Induction of macrophage suppressor activity by fibrosarcoma-derived transforming growth factor-beta 1: contrasting effects on resting and activated macrophages.

Tumor-derived transforming growth factor-beta 1 (TGF-beta 1) suppresses several immune responses. Because tumor growth induces macrophage (m phi) suppressor activity, we determined whether murine fibrosarcoma-derived TGF-beta 1 contributed to m phi-mediated suppression of autoantigen- and alloantigen-stimulated T cell proliferation.
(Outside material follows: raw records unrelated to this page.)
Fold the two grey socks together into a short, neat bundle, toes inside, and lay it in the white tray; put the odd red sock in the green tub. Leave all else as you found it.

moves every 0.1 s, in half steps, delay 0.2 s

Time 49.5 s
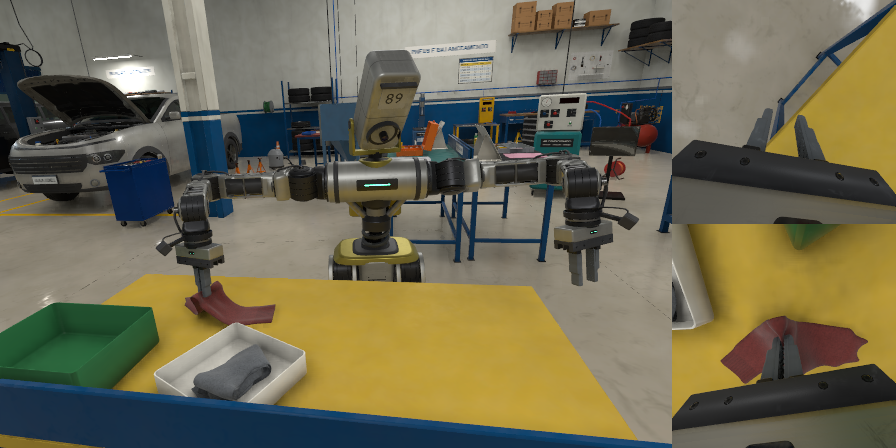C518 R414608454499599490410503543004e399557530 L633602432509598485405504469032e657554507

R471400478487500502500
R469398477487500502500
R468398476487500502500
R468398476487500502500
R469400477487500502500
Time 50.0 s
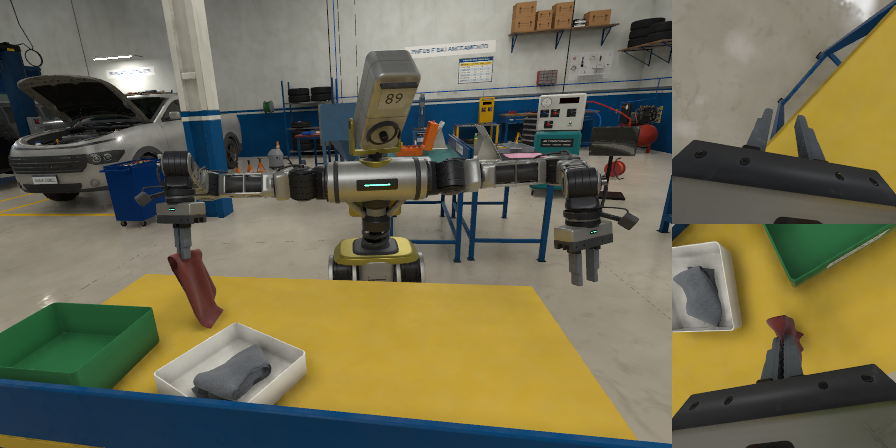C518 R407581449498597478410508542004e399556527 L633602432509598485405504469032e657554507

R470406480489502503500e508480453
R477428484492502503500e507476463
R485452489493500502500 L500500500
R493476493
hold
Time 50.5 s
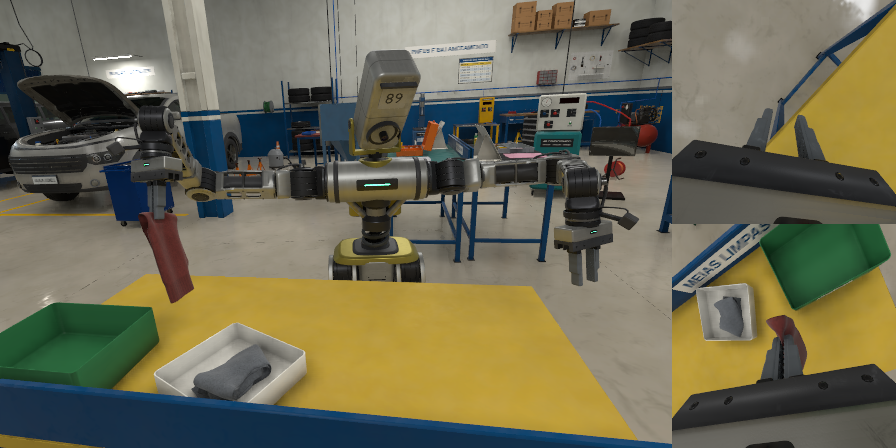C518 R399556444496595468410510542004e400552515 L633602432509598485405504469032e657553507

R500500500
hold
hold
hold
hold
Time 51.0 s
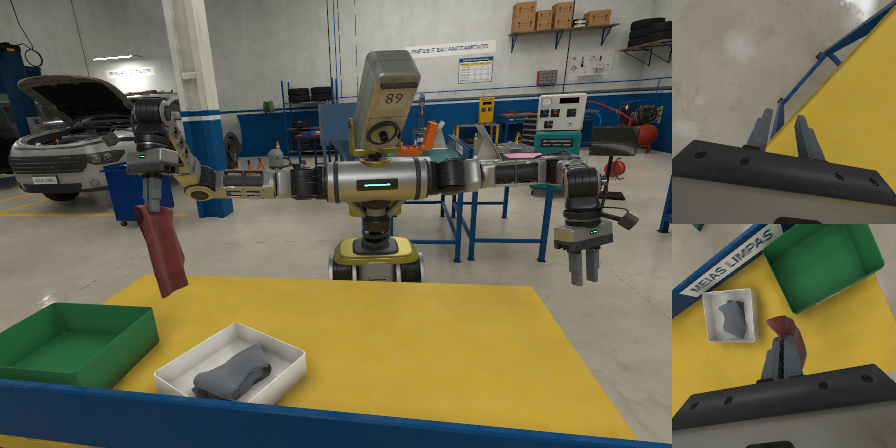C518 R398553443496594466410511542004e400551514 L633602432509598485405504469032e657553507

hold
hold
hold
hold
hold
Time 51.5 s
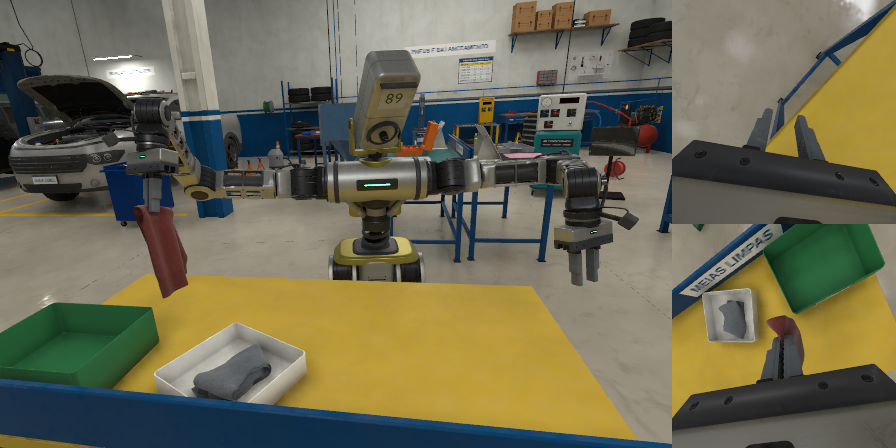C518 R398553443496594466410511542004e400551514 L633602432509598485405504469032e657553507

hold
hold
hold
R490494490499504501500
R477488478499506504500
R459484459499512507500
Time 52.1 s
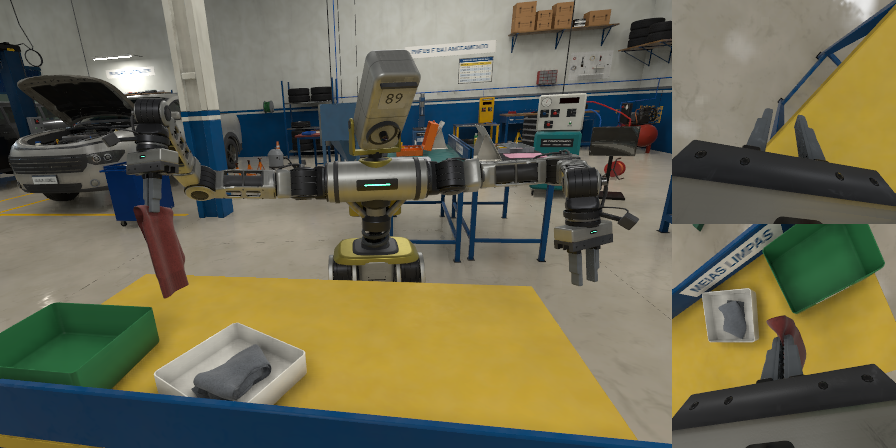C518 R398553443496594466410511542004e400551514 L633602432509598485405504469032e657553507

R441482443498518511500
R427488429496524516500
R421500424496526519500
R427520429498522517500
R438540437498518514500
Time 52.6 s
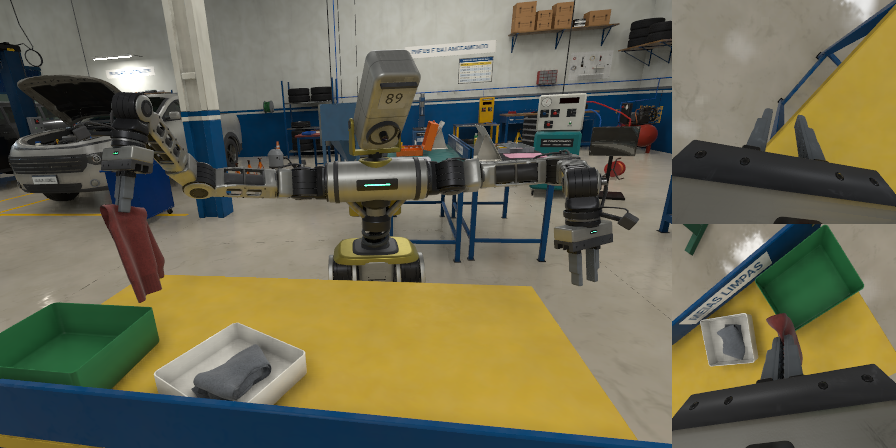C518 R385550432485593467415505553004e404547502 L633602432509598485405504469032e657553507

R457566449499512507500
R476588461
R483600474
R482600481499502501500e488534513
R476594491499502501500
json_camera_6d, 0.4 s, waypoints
The murine fibrosarcoma Meth-KDE cell line constitutively produced TGF-beta 1. Meth-KDE tumor-bearing host (TBH) syngeneic splenic m phi s suppressed autoantigen- and alloantigen-stimulated normal host (NH) CD4+ T cell proliferation. Pretreatment with Meth-KDE supernatants induced NH m phi s to suppress T cell proliferation as much as TBH m phi s. Anti-TGF-beta 1 antibody treatment reversed Meth-KDE-induced NH m phi-mediated suppression. Recombinant TGF-beta 1-induced m phi-mediated suppression was not blocked during inhibition of prostaglandin E2 (PGE2), nitric oxide (NO), or TGF-beta 1 production. However, Meth-KDE-induced m phi-mediated suppression was partly reduced when PGE2 production was inhibited. Pretreatment with tumor cell-derived TGF-beta 1, but not recombinant TGF-beta 1, increased activated m phi PGE2 production. These results show that additional tumor-derived molecules aid in TGF-beta 1-enhanced PGE2 production. Also, TGF-beta 1 alone up-regulates m phi synthesis of suppressor molecules that are different from PGE2, NO, and TGF-beta 1. Although TGF-beta 1 has direct suppressor activity on lymphocytes, these results show that release of tumor cell TGF-beta 1 also induces m phi suppressor activity.